I started programming as an autodidact at 13 trying to build my own role-playing game forum. Sheer curiosity fueled the passion, it got me hooked to the craft.
I ended up graduating from college with a major in software. Engineering school taught me the basics, how each concept fits together. More importantly, how software quality is defined, evaluated, and consistently produced - which is what separates a hobbyist from a professional.
Both formal and informal education has pros and cons. Formal education is no longer a necessity to work in most companies. Its most essential aspects can be replaced by personal practice, books, online courses, or support communities. This post is an attempt at teaching you how to go about learning how to program.
Learning how to program is half learning how to code, half learning how to optimize your code for humans and machines to process it. Once you understand that, it becomes clear learning how to program is first and foremost a quest for quality: programming is a search for beauty.
Learning programming is thus similar to an artisan’s apprenticeship. You need to integrate many tools and concepts in order to reach a high level of mastery. Each technology you are bound to use in professional settings serves this quest for technical mastery. For example, Git versioning addresses the challenges that come with the collaborative environments all developers are bound to take part in. The mantra of the software developer is continuous improvement.
When you start learning karate, you probably want to kick someone’s butt during your first training session. Of course, that’s not how it works: you need the basics first, otherwise, you just end up hurting yourself. More importantly, you need the underlying philosophy - to understand it’s not okay to use your powers against the very rules your practice is based on: pacifism in karate (undoing and avoiding violence), or excelsior in programming. Now we understand what programming is about, we can proceed to learn the basics.
We all seek knowledge because we are expecting something from it. The way you learn must reflect the inner reason why you got started in the first place. Learning is thus a constant shift between a macroscopic (the end goal, the bigger picture) and a microscopic (an atomic element of knowledge) scale. Depending on where you stand, you need to take a pragmatic (tutorial) or a theoretical (compendium) approach, or something in between (handbook). The quicker you strike a balance between the two, the faster you can start developing a “passion” for the subject - because you created an action/reward loop.

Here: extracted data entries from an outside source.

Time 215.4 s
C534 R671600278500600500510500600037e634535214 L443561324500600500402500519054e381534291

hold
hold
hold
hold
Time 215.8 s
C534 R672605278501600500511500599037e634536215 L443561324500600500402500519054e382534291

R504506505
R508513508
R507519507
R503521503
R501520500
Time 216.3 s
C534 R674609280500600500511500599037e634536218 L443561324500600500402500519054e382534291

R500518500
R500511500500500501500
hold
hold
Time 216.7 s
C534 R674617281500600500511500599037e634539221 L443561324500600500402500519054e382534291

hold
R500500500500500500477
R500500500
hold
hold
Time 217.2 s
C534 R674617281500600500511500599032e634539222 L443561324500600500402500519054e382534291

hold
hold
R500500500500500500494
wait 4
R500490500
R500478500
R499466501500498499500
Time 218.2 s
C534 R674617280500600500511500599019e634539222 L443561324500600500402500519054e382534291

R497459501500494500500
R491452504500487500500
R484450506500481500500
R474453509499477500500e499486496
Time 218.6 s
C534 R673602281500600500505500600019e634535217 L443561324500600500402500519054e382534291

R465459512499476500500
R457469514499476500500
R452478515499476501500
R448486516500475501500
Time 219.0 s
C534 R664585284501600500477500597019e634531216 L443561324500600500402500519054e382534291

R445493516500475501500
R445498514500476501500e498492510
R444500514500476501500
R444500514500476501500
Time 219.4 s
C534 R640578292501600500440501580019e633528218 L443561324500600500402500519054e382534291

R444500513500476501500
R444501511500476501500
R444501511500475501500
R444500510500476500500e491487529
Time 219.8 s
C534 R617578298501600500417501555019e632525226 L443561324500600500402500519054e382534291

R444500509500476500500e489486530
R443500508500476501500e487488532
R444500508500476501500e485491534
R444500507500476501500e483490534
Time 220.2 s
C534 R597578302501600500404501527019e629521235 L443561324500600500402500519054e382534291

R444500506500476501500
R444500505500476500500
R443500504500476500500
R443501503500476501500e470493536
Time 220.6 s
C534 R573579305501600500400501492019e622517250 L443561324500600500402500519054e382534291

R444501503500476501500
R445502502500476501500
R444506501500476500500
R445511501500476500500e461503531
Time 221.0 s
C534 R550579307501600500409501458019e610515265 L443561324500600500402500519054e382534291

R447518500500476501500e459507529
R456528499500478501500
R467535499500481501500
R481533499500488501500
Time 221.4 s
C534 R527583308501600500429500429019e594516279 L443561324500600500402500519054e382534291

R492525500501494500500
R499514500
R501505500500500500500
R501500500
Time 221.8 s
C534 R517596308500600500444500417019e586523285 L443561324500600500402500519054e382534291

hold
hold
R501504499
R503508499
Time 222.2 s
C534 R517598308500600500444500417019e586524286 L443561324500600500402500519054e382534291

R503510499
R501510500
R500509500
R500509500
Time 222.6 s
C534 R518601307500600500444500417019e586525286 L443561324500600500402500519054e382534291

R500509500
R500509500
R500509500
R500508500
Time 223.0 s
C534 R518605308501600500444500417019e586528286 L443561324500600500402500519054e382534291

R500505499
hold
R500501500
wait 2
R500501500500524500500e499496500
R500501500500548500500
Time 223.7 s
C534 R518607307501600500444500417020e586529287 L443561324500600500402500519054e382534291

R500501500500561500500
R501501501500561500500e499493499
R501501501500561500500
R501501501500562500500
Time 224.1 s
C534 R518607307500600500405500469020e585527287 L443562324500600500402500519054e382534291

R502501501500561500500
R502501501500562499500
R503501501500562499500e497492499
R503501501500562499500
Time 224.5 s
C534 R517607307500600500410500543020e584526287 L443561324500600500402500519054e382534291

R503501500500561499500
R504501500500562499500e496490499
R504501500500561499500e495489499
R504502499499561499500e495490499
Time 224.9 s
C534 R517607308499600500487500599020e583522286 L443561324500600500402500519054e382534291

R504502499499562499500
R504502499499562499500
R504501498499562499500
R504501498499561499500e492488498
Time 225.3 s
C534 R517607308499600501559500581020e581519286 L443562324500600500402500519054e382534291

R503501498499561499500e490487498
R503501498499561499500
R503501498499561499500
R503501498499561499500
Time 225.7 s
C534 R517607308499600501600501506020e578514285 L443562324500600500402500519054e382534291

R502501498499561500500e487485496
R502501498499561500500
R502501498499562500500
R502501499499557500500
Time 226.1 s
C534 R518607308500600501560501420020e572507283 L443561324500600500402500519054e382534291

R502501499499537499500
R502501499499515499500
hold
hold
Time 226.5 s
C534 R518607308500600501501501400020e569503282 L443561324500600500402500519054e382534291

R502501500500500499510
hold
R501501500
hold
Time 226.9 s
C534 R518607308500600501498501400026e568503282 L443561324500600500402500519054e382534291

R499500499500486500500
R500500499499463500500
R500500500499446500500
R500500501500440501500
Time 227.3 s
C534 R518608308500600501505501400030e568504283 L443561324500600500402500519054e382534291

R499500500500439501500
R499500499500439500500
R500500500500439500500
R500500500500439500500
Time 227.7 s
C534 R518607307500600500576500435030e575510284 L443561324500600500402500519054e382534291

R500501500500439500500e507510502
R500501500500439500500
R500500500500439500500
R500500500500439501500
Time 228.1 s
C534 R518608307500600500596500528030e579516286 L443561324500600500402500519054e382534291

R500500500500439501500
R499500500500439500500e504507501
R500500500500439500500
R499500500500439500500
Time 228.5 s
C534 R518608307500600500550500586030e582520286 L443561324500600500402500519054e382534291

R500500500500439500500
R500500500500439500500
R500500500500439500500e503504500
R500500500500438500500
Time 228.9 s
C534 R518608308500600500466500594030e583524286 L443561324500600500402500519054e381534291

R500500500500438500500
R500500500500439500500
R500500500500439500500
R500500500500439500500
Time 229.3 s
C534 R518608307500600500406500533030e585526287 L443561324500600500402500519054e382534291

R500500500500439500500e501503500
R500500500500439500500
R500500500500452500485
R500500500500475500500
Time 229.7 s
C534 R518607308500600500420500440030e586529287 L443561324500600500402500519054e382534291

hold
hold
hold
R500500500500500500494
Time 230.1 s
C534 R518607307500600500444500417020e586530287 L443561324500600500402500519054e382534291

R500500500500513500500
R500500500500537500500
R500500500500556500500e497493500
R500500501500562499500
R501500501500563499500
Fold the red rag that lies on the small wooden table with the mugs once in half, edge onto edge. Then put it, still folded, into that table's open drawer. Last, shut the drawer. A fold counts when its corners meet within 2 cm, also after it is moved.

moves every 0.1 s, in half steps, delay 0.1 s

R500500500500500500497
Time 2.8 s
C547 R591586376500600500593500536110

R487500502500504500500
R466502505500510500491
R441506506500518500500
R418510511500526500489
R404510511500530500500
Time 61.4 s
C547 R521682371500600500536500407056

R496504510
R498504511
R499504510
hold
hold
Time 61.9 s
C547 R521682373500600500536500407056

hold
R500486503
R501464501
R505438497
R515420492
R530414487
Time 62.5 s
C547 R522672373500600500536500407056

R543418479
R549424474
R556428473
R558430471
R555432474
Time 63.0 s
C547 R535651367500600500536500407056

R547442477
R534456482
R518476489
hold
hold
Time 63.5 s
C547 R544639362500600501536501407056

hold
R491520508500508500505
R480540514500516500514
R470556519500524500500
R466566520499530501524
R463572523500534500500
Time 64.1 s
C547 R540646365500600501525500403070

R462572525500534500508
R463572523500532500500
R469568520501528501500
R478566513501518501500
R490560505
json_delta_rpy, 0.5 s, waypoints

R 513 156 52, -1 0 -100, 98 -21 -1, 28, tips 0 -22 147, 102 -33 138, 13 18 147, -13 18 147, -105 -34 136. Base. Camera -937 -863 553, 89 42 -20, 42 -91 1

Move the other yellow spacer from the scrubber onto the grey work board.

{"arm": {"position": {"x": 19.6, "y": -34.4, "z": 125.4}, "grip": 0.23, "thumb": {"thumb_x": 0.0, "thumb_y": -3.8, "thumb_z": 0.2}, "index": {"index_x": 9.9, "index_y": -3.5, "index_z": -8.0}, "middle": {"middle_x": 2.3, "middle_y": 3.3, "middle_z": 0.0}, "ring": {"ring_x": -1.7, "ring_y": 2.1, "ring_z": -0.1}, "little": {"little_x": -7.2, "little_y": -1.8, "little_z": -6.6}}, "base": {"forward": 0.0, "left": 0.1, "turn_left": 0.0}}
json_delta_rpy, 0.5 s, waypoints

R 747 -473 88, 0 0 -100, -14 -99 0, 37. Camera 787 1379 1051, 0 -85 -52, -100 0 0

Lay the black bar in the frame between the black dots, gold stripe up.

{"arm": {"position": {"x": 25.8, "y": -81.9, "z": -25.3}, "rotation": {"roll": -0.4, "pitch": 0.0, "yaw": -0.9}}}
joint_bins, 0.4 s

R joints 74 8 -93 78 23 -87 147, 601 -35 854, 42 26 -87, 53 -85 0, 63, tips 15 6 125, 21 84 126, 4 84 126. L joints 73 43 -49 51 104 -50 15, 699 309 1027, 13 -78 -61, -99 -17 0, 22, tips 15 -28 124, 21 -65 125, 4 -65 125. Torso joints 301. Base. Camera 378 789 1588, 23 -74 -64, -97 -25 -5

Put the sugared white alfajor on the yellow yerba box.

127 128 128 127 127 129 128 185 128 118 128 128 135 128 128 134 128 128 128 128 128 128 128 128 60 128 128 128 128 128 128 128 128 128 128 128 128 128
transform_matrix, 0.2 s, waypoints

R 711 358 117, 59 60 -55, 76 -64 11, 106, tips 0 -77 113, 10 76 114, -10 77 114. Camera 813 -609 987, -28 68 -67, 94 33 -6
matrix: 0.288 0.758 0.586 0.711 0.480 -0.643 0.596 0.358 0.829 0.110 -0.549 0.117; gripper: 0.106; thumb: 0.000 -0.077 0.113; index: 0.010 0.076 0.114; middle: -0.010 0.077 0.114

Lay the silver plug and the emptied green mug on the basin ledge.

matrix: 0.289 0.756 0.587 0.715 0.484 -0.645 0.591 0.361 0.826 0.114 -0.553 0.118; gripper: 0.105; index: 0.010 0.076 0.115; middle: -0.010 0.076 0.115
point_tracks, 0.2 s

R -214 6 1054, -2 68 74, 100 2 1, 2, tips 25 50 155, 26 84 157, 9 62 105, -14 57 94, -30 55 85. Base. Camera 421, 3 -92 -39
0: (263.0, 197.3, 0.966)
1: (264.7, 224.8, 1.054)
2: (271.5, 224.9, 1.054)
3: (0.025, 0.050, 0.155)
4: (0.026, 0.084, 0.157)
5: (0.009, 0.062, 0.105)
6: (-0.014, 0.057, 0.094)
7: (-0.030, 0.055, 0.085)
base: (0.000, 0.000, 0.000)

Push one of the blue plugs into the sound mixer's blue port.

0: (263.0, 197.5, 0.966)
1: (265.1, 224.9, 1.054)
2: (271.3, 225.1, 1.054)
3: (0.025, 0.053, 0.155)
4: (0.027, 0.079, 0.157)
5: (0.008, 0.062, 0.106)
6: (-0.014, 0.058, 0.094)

One thing to understand about programming is that the language rarely matters. PHP, Javascript, Java, Python, Ruby… spending too much time wondering which choice is better is futile. The reason is quite simple: most “mainstream” languages follow the same paradigm mixing imperative and object-oriented programming. Once you understand a concept in one language it becomes easy to adapt it to another. It’s true for basic elements of programming - loop structures, conditional statements, etc. - but also for more advanced and subtle concepts, such as design patterns explaining how good software is structured: if you know how to use one MVC framework (Symfony), you can quickly grasp the inner workings of similar tools (Laravel, Ruby on Rails…).